At aproximately 20:30 last night the internet connection between the the Cre@tive technologies servers and the ISP's point pf presence in Telehouse went down. All the servers themselves were online, but nothing had access to "the outside world"due to the ISP fault. ( the ISP is a very large UK IT company, and many customers, including government departments were affected)
The ISP had engineers working on the issue from the early hours of 1st August at their datacentre in Telehouse London. Unfortunately we didn't receive any meaningful updates until 15:30, when it became apparent that the outage had been caused by multiple failures of multiple firewalls at Telehouse.
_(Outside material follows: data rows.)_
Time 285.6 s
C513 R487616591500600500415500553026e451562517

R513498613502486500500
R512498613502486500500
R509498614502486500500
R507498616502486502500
The ISP had been trying to restore their firewalls since aprox 13:00, but these restores had failed until aprox 19:00, when the first services started to come back online. At this time, while it was possible to contact the Cre@tive technologies servers, there was no DNS resolution passing through the ISP's firewalls, meaning that individual sites and services still apeared offline to the internet.
Following more testing and some different fixes (and the power of Twitter), the ISP told us at 23:45 that DNS should be restored, which indeed proved to be the case, making the server fully available again.
We will post more information about the causes of the outage when / if the ISP ever reveals them.
What can we do to stop this happening again? In short; not a lot. This was a very unusual error and the first and only time I've known this ISP / IT company to have such a large outage.